In compact modules, these factors cannot be addressed independently. Optical, electrical, and mechanical elements must be engineered as a cohesive system.

The Role of Hamamatsu InGaAs Photodiodes in the Detection Chain

Within Axetris’ methane sensing architecture, InGaAs PIN photodiodes supplied by Hamamatsu Photonics serve as the core detection element. Their selection is tied to performance parameters relevant to near-infrared, sub-ppm detection.

Low dark current and low noise are essential at 1.6 µm, where methane absorption signals are small. Maintaining the signal-to-noise ratio under these conditions directly affects the achievable resolution. A sufficiently large active area improves tolerance to minor beam displacement caused by thermal expansion or mechanical stress, helping preserve measurement stability.
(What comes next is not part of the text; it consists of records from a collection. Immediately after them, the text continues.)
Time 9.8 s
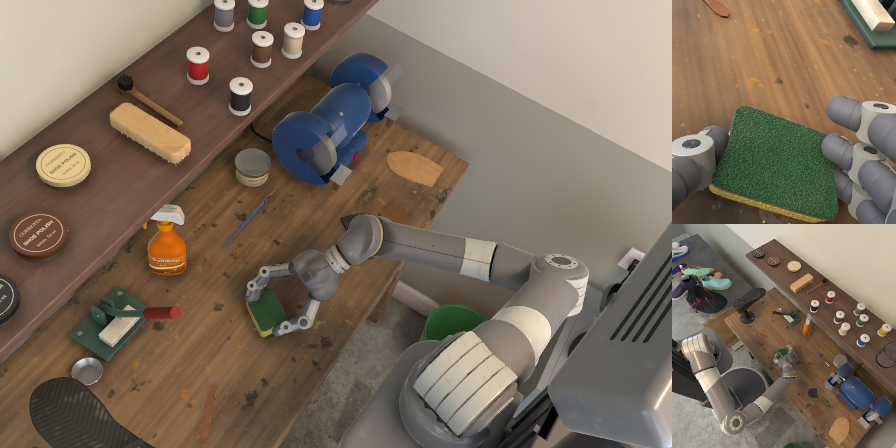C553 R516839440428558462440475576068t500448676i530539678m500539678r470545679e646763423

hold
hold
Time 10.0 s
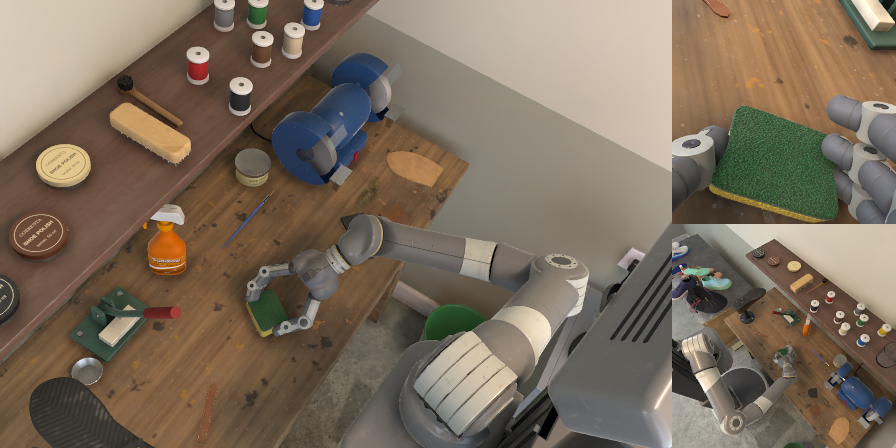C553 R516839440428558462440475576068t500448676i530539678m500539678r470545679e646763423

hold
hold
Polarization dependence loss (PDL) is another important parameter in compact optical systems. Fluctuations in polarization state, introduced by fibre routing or environmental conditions, can lead to signal variations. Low-PDL detector behaviour reduces this source of instability.

Integration of the photodiode within Axetris’ compact architecture extended beyond simple component selection. Packaging configuration, cap design, and anti-reflection considerations were optimized during development to support alignment stability and minimize stray optical effects. These integration efforts reflect that detector performance in field systems depends not only on intrinsic specifications but also on mechanical and optical coupling within the module.
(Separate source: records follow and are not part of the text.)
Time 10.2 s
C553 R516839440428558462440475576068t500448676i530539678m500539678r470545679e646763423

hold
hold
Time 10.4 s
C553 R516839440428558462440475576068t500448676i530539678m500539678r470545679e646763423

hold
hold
Over more than a decade of deployment, this detection platform has been used in both industrial and research contexts, where consistency and long-term reliability are critical to maintaining dataset integrity.

InGaAs PIN photodiode packaging formats used in near-infrared detection systems

Field Deployment: From Industrial Sites to Livestock Barns

Axetris’ methane sensing modules are used in oil and gas applications for leak detection and perimeter monitoring. In these environments, systems must operate outdoors, tolerate vibration, and maintain calibration stability under temperature variation.

In livestock research installations, continuous barn-level monitoring enables investigation into how feeding regimes and housing conditions influence methane emissions [4]. These studies rely on stable measurements across months or years, where small systematic drift could compromise longitudinal comparisons.

The shift toward measured methane emissions increases the importance of sensor repeatability. As methane data feeds into regulatory reporting and environmental modelling, sustained stability becomes as important as sensitivity.

Engineering Implications

Sub-ppm methane detection in compact systems is not achieved solely by selecting a strong absorption band or a high-performance laser. It requires controlling cumulative error sources across the entire optical chain.

Axetris’ approach illustrates how compact TDLAS modules operating at 1.6 µm can leverage mature telecom-compatible components while addressing integration challenges related to alignment, polarization behaviour, detector noise, and long-term stability. Within that architecture, the InGaAs photodiode plays a foundational role in preserving signal integrity under real-world conditions.

As methane monitoring expands across industrial and agricultural sectors, engineering priorities are increasingly centred on stability, reproducibility, and lifecycle performance. Compact sensing systems must not only detect methane at low concentrations but do so consistently over extended deployments.

References

[1] Mar, K. A., et al. (2022). Beyond CO₂ equivalence: The impacts of methane on climate, ecosystems, and health. Environmental Science & Policy, 134, 127–136.

[2] United Nations Environment Programme, “Methane emissions are driving climate change. Here’s how to reduce them,” UNEP News and Stories, 20-Aug-2021. https://www.unep.org/news-and-stories/story/methane-emissions-are-driving-climate-change-heres-how-reduce-them

[3] European Commission. (2024). Questions and Answers on the EU Regulation to reduce methane emissions in the energy sector.

[4] Schep, C. A., et al. (2023). Inventarisatie van methaansensoren en validatie van de Axetris LGD Compact-A CH₄ ten behoeve van continue emissiemonitoring in de melkveehouderij. Wageningen Livestock Research, Report 1456.